Managing customer churn is vital to business performance. As is researched and proven, a 5% improvement in customer retention rates increases profitability by 25 to close to 95%, as it is many times more expensive to acquire new customers than it is to retain an existing one.
Understanding controllable and uncontrollable drivers of customer churn is essential in order to increase customer engagement, and designing short- and long-term retention strategies.
Here are five steps that companies can use to develop their churn strategy:
- Define churn: As the first step, companies need to define what churn is, keeping their business in context and the category of customers they wish to retain. This depends a lot on their risk appetite. For instance, a highly risk-averse company would like to be alerted when a customer has not made a transaction in the last one quarter or if the revenue from that customer in the current period is less than 50% of the average value over a specified period. On the contrary, a risk-taking company can have more aggressive thresholds.
- Develop a hypothesis map: There are multiple reasons, controllable and uncontrollable, why customers switch. Companies should leverage research (primary or / and secondary) and experiences (business and field) to generate a list of potential churn triggers. While hypothesizing these triggers, companies should factor in their customers’ point of view and use their experience as the base for a hypothesis map. They can use multiple touchpoints and / or relationship stages to define potential churn triggers. For example, companies may plot macroeconomic, product, and customer transaction data, along with experiences and market competition factors. This hypothesis map becomes the basis for predictive models to be developed in the next phase of the project lifecycle.

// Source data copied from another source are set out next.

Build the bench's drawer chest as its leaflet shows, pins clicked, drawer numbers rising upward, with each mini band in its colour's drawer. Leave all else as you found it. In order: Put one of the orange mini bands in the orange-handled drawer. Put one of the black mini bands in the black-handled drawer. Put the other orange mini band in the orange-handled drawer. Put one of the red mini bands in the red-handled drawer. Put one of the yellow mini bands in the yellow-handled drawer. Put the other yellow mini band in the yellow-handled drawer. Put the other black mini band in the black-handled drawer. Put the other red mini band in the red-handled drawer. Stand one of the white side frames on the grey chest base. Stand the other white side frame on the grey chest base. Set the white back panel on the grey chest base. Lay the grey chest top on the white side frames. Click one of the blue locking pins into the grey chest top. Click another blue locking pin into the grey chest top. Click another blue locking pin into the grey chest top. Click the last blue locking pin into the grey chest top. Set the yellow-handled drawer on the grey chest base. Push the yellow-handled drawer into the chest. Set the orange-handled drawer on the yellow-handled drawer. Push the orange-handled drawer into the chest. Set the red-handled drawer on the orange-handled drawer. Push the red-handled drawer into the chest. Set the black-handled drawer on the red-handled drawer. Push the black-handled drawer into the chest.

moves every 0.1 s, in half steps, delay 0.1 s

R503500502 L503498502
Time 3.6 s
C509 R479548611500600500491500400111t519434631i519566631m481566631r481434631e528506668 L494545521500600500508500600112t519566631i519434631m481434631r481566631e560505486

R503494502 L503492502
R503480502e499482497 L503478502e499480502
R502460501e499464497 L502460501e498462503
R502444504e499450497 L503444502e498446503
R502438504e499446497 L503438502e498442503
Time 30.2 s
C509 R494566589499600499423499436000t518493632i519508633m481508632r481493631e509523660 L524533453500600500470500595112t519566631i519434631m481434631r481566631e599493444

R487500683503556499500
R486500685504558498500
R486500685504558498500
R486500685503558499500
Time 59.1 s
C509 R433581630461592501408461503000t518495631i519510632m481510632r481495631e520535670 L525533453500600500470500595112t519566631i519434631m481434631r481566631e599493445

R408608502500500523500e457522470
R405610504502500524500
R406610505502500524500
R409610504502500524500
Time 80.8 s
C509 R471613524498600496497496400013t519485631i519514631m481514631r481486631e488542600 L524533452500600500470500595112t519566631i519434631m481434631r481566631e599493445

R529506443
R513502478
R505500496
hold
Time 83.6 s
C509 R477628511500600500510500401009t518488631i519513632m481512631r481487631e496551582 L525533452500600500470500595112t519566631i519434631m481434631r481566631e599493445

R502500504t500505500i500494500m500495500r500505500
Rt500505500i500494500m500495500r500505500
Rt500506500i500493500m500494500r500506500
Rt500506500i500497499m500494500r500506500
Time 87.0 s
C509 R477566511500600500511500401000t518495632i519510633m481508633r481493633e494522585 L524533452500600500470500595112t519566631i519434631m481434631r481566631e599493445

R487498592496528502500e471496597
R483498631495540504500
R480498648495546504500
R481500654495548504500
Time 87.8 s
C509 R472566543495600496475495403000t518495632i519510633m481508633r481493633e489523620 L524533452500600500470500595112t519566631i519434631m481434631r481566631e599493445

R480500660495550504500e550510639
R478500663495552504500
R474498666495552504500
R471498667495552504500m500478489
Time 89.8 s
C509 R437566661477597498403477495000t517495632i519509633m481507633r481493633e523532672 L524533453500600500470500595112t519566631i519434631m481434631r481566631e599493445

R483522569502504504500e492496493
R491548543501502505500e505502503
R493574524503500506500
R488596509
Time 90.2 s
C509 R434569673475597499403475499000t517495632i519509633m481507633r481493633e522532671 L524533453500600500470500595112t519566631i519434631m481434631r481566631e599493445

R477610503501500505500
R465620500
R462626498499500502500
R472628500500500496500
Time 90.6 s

- Build a predictive model: A data-mart that includes quality data should be created so that companies are able to establish a link between various internal and external data elements mentioned above. This data could be further used for segmenting customers based on their spend patterns and other identified drivers. The Modeling technique should be shortlisted after developing a thorough understanding of all the data elements (missing values, outliers, distributions, etc.) and customer purchase behavior. This model will not only help identify customers at-risk of attrition but also the triggers.
- Create an action item matrix: Actionable insight is key to a successful analytics project. For this purpose, companies must develop an action item matrix (a framework that brings together the results of the model developed and specific KPIs such as probability of churn and customer lifetime value) to prioritize retention efforts and determine ROI for that effort. The matrix will further help in identifying up-selling and cross-selling opportunities and ensuring adoption of the retention framework.
- Implement a retention strategy: A robust retention campaign effectively focuses on churn triggers and enables the development of strategic “retention building blocks” that are targeted for the distinct customer segments of a business. By helping generate higher revenue and ensuring maximum profitability, companies will be able to get high ROI on these campaigns.
Do these 5 steps really work?
Let us use hard evidence to answer the question. We put these 5 steps to practice for a dealer network of a global heavy machinery and equipment manufacturer. The client recorded on an average additional sales opportunity of USD 25–45 million per dealer.